Again and again his spear drew blood, but apparently it seemed only to enrage
the monster.
Then before the
warrior knew it, the wall of the ravine was at his back and he heard A-aea
shriek as the monster rushed in. The spear was torn from his hand and he was in
the grasp of his foe. The great arms encircled his neck and shoulders, the
great fangs sought his throat. He thrust his elbow under the retreating chin of
his antagonist, and with his free hand struck the hideous face again and again;
blows that would have felled an ordinary man but which the Neandertal beast did
not even notice.
Ga-nor felt
consciousness going from him. The terrific arms were crushing him, threatening
to break his neck. Over the shoulder of his foe he saw the girl approaching
with a great stone, and he tried to motion her back.
With a great
effort he reached down over the monster's arm and found his ax. But so close
were they clinched together that he could not draw it. The Neandertal man set
himself to break his foe to pieces as one breaks a stick.

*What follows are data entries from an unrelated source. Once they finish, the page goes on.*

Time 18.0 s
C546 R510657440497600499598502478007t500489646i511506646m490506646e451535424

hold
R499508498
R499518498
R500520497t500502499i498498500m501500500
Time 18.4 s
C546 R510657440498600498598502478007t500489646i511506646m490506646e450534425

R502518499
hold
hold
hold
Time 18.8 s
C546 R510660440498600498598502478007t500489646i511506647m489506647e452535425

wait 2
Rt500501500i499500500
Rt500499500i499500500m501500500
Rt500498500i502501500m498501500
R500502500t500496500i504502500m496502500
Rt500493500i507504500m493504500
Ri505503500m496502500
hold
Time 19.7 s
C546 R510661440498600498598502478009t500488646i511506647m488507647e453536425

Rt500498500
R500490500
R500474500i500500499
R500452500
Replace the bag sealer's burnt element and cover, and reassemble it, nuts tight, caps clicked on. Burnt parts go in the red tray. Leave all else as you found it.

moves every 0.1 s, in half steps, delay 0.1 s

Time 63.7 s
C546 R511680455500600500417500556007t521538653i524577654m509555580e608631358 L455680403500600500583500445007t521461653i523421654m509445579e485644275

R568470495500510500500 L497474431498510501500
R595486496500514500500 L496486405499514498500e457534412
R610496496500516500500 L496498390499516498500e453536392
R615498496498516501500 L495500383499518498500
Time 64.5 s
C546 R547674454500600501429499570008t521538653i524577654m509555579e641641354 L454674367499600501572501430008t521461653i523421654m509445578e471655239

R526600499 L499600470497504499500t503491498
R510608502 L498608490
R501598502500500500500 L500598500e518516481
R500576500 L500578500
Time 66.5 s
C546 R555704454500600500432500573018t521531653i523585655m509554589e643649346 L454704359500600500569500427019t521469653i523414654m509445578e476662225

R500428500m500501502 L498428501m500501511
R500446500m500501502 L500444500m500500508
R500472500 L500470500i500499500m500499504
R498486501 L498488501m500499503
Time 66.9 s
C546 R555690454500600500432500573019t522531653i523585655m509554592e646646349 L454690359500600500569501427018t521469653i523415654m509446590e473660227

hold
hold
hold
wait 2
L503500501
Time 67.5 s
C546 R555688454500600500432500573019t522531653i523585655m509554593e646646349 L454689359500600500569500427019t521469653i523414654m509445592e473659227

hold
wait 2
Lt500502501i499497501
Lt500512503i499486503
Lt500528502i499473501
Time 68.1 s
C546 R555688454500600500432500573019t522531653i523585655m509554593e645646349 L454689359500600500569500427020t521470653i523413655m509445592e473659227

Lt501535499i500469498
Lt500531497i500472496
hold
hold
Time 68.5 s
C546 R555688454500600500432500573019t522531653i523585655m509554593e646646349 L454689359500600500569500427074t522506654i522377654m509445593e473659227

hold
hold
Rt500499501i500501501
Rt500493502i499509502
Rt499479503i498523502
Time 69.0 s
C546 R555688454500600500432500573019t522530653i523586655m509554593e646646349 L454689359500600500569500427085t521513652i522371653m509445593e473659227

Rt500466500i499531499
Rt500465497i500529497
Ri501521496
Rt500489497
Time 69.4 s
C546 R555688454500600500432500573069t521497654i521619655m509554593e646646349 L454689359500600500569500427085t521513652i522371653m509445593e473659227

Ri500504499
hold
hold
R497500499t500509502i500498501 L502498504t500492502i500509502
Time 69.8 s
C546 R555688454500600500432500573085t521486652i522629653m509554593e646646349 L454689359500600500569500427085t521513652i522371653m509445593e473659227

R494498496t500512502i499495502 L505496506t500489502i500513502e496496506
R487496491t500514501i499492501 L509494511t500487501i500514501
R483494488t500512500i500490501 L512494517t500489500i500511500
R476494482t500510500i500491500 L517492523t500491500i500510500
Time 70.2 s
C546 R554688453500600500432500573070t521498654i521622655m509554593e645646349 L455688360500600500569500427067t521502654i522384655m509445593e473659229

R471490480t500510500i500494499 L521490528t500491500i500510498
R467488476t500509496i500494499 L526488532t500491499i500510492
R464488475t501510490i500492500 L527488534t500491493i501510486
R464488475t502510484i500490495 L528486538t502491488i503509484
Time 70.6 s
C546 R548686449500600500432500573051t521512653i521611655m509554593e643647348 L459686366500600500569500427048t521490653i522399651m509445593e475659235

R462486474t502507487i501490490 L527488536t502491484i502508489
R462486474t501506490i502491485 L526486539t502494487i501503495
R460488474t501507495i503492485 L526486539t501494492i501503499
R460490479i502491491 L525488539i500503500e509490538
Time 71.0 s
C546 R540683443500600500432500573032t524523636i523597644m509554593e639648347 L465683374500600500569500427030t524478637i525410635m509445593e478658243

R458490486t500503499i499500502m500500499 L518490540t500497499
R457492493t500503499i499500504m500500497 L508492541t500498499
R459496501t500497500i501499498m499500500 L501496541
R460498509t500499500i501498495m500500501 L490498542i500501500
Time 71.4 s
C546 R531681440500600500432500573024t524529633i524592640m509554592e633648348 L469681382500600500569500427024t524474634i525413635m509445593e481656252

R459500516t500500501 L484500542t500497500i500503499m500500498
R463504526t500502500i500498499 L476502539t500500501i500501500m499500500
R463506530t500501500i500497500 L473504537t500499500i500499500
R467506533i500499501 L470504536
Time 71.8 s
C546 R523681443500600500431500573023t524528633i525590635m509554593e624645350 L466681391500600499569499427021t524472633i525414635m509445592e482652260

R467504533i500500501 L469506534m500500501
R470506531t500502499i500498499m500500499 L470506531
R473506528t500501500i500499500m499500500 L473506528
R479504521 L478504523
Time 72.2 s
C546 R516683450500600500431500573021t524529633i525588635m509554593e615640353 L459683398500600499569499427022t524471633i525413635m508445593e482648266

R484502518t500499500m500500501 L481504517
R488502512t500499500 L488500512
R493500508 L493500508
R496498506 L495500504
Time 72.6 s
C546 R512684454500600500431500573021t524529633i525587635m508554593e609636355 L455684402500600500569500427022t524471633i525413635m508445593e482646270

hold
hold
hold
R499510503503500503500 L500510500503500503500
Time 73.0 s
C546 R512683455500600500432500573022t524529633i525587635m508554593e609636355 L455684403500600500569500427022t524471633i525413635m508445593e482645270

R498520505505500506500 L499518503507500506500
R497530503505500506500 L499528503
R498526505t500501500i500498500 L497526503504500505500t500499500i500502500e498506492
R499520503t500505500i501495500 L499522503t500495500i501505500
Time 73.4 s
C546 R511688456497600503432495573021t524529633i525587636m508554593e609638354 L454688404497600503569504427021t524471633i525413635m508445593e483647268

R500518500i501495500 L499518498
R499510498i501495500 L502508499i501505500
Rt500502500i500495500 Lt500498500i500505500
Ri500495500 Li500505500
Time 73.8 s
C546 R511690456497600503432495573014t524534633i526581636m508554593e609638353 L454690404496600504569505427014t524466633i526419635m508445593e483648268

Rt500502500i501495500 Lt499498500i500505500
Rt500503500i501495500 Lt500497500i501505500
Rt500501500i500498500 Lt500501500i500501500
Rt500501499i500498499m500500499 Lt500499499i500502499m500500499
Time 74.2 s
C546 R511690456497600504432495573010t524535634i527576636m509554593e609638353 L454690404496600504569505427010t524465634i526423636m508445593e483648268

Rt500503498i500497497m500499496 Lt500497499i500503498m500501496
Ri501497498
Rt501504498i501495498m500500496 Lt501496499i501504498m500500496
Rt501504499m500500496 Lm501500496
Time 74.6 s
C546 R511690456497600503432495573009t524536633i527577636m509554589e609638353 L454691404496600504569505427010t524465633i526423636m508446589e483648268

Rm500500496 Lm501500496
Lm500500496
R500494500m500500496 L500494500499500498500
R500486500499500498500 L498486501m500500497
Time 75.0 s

But Ga-nor's elbow
was thrust under his chin, and the more the Neandertal man tugged, the deeper
drove the elbow into this hairy throat. Presently he realized that fact and
flung Ga- nor away from him. As he did so, the warrior drew his ax, and
striking with the fury of desperation, clove the monster's head.
For a minute
Ga-nor stood reeling above his foe, then he felt a soft form within his arms
and saw a pretty face, close to his.
"Ga-nor!"
A-aea whispered, and Ga-nor gathered the girl in his arms.
"What I have
fought for I will keep," said he.
And so it was
that the girl who went forth into the forest in the arms of an abductor came
back in the arms of a lover and a mate.